Prestation compensatoire : Prise en compte des sommes perçues au titre d'un accident ou d'un handicap

Le Conseil constitutionnel a jugé contraire à la Constitution l'article 272 du code civil qui ne permet pas au juge de prendre « en considération les sommes versées au titre de la réparation des accidents du travail et les sommes versées au titre du droit à compensation d'un handicap » pour la fixation de la prestation compensatoire lors du prononcé du divorce.

Les dispositions litigieuses, telles qu'interprétées par la Cour de cassation, excluent effectivement du calcul de la prestation compensatoire les sommes versées au titre de la réparation des accidents du travail et du droit à compensation d'un handicap mais non les sommes versées au titre des pensions militaires d'invaliditéCiv. 1re, 9 nov. 2011, n° 10-15381, Bull. civ. I, n° 197. et l'auteur de la question prioritaire de constitutionnalité (QPC) soutenait donc qu'il y avait violation du principe d'égalité devant la loi. Le ConseilCons. constit., 2 juin 2014, n° 2014-398 QPC, Alain D. a en outre soulevé d'office le grief tiré de ce que « en interdisant à la juridiction de prendre en considération, pour le calcul de la prestation compensatoire, les sommes versées au titre de la réparation d'un accident ou de la compensation d'un handicap, alors que l'article 271 du code civil fait obligation à cette même juridiction de prendre en considération l'état de santé des époux, les dispositions contestées porteraient atteinte à l'égalité des époux devant la loi »

L'article 270 du code civil, rappellent les Sages, a pour objet « de compenser, autant qu'il est possible, la disparité que la rupture du mariage crée dans les conditions de vie respectives des époux » et selon l'article 271, la prestation compensatoire est fixée selon les besoins de l'époux à qui elle est versée et les ressources de l'autre en tenant compte de la situation au moment du divorce et de l'évolution de celle-ci dans un avenir prévisible, en tenant compte notamment de « la durée du mariage, de l'âge et l'état de santé des époux, de leur qualification et leur situation professionnelles, des conséquences des choix professionnels faits par l'un des époux pendant la vie commune pour l'éducation des enfants et du temps qu'il faudra encore y consacrer ou pour favoriser la carrière de son conjoint au détriment de la sienne, du patrimoine estimé ou prévisible des époux, tant en capital qu'en revenu, après la liquidation du régime matrimonial, de leurs droits existants et prévisibles et de leur situation respective en matière de pensions de retraite ».

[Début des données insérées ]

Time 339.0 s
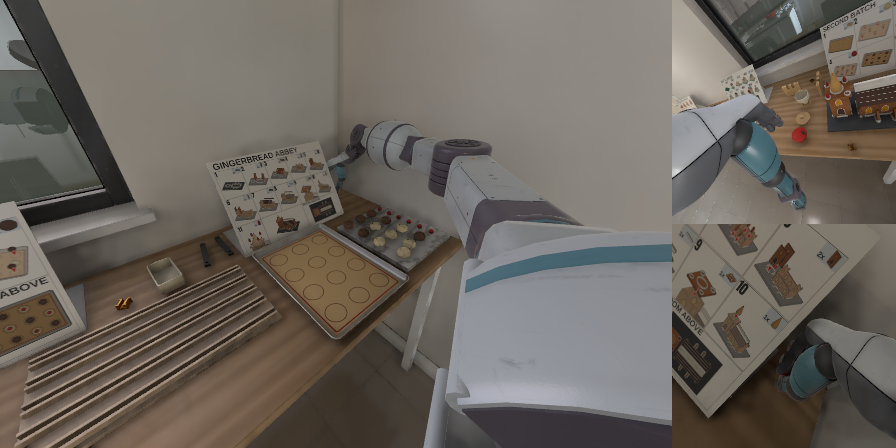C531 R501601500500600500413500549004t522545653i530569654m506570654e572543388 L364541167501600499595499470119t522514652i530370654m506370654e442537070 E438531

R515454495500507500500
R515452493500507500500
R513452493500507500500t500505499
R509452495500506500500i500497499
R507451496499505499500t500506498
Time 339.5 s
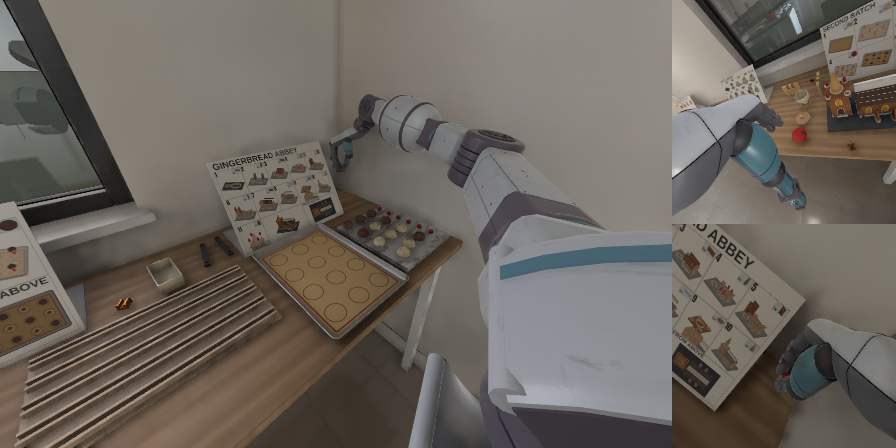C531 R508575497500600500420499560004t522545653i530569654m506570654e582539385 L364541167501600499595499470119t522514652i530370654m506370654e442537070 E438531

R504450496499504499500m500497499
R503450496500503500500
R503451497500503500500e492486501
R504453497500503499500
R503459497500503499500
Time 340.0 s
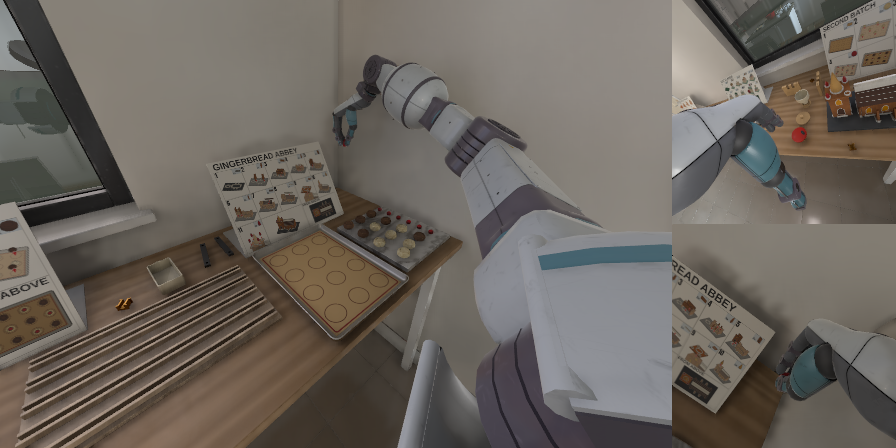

Pour le Conseil, le législateur a entendu impartir au juge « de tenir compte, au cas par cas, de la situation globale de chacun des époux, au regard notamment de leurs ressources, de leur patrimoine, de leur état de santé et de leurs conditions de vie respectifs » et les dispositions du second alinéa de l'article 272 du code civil qui interdisent au juge de prendre en considération, dans la détermination des besoins et des ressources des époux, les sommes versées à l'un d'eux au titre de la réparation d'un accident du travail ou au titre de la compensation d'un handicap sont dès lors contraires à la Constitution puisqu'elles excluent des éléments retenus pour le calcul de la prestation compensatoire les sommes versées au titre de la réparation des accidents du travail qui « compensent, au moins en partie, une perte de revenu » alors que toutes les autres prestations, est-il souligné, « sont prises en considération dès lors qu'elles assurent un revenu de substitution ».

Et en excluant la prise en considération des sommes versées au titre de la compensation du handicap dans la détermination des besoins et ressources, les dispositions contestées ont pour effet d'empêcher le juge « d'apprécier l'ensemble des besoins des époux, et notamment des charges liées à leur état de santé », jugent les Sages pour déclarer ces dispositions inconstitutionnelles.

Cette abrogation prend effet à compter de la publication de la décision et elle est applicable à toutes les affaires non jugées définitivement à cette date mais les prestations compensatoires fixées par des décisions définitives en application des dispositions déclarées contraires à la Constitution ne peuvent être remises en cause sur le fondement de cette inconstitutionnalité.